The good news is that we now know some soluble fibers such as Monash University Low-FODMAP Certified Sunfiber can comfortably and consistently help people with IBS meet their daily fiber requirements.
What is IBS?
According to the International Foundation for Gastrointestinal Disorders, which has designated April as IBS Awareness Month, IBS is an intestinal disorder characterized by a group of symptoms including constipation, diarrhea, bloating, gas and cramping. There are no tests for IBS so diagnosing the condition is usually done through a process of elimination.
Fiber, FODMAPS and fermentation
Research shows that reducing FODMAPs (an acronym for Fermentable Oligosaccharides, Disaccharides, Monosaccharides and Polyols) may help manage IBS symptoms. FODMAPs are foods that contain carbohydrates and sugars that are either difficult to digest (malabsorbed) or rapidly fermented. This results in bacterial fermentation in the large intestine, causing excess gas and bloating.
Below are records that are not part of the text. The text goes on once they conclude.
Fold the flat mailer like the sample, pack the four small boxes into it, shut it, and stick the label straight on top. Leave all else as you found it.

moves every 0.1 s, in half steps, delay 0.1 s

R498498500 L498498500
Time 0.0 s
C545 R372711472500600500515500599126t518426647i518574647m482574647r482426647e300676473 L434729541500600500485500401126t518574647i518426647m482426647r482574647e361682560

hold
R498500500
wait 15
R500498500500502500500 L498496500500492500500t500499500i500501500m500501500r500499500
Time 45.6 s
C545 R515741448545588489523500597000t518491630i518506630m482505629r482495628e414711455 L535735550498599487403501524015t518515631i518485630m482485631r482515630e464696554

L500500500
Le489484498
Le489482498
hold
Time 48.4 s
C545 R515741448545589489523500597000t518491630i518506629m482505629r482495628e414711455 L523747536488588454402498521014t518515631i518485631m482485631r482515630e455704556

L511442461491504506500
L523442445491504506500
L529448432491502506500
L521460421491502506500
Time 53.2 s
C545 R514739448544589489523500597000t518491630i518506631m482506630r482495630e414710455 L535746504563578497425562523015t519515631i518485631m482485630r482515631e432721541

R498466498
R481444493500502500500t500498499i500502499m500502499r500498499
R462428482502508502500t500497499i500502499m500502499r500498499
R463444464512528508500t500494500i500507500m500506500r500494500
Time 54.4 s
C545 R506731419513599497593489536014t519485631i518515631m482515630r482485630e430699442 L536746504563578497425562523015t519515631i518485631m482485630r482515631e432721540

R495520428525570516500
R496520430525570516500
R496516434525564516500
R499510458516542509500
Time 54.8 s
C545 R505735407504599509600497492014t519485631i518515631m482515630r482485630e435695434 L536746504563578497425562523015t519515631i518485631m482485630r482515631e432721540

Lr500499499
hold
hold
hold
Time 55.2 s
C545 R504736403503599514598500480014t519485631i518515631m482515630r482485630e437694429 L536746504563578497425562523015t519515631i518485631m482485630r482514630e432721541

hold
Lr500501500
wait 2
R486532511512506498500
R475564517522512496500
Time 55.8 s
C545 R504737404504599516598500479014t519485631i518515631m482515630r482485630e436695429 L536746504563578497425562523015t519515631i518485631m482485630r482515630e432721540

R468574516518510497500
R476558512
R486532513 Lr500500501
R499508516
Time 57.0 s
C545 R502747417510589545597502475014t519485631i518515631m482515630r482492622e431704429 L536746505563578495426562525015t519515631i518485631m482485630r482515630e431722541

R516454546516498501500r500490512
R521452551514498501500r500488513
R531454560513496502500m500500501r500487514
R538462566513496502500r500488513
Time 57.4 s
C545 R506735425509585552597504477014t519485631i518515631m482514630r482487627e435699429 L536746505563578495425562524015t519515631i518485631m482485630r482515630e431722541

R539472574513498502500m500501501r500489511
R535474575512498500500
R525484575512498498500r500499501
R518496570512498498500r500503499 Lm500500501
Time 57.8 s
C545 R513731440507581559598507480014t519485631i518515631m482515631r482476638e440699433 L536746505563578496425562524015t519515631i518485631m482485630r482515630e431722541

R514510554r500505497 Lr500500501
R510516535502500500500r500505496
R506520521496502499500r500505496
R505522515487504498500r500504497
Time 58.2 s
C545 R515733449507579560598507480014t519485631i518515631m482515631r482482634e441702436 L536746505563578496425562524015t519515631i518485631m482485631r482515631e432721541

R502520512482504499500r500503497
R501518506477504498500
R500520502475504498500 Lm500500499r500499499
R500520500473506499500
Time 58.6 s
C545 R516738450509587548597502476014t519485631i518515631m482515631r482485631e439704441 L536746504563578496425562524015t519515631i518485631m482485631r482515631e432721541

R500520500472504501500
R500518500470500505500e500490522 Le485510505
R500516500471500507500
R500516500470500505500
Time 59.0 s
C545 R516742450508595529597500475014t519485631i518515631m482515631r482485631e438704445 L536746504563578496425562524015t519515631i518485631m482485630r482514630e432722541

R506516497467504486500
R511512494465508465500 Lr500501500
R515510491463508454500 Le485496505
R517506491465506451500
Going through a FODMAP screening program, or elimination phase, under the guidance of a healthcare professional, can help determine which FODMAPs may be triggering IBS symptoms. For some, it may be garlic and onions. For others, it may be wheat, beans, mushrooms or cabbage.
One pitfall of reducing FODMAPs in the diet is that you might also be reducing dietary fiber intake. Unfortunately, most traditional fiber supplements are high FODMAP, which can worsen digestive symptoms.
Sunfiber was the first fiber certified Low FODMAP by Monash University. This means individuals can confidently consume Sunfiber to meet their fiber needs without experiencing undesirable side effects of high FODMAP fibers. Eight studies specifically show Sunfiber’s benefits related to IBS symptoms such as regularity, abdominal pain, gas and bloating.
Sunfiber has been shown to help those with IBS-C (constipation) to have more frequent and comfortable bowel movements. And it’s helped those with IBS-D (diarrhea) to have more regular bowel movements with better formed stool. Sunfiber also has been shown to benefit children with chronic abdominal pain or IBS.
Sunfiber is approved to use the Health Canada-approved health claims for IBS. Specifically, a five-gram serving of Sunfiber may help to:
- Improve bowel regularity in people with IBS.
- Relieve constipation and gastrointestinal discomfort in people with IBS.
- Reduce the frequency of bowel irregularity and abdominal discomfort in people with IBS, including flatulence, bloating, dyspepsia and altered bowel habits.
- Relieve bowel irregularity, bloating and other gastrointestinal symptoms in people in IBS.
One more smart strategy for managing IBS symptoms: Keep a food and symptom diary. If your gut is rumbling, FODMAPs may not be the only culprits. Stress, lack of sleep and hormonal changes can also do a number on your digestive system. So can skipping your daily workouts.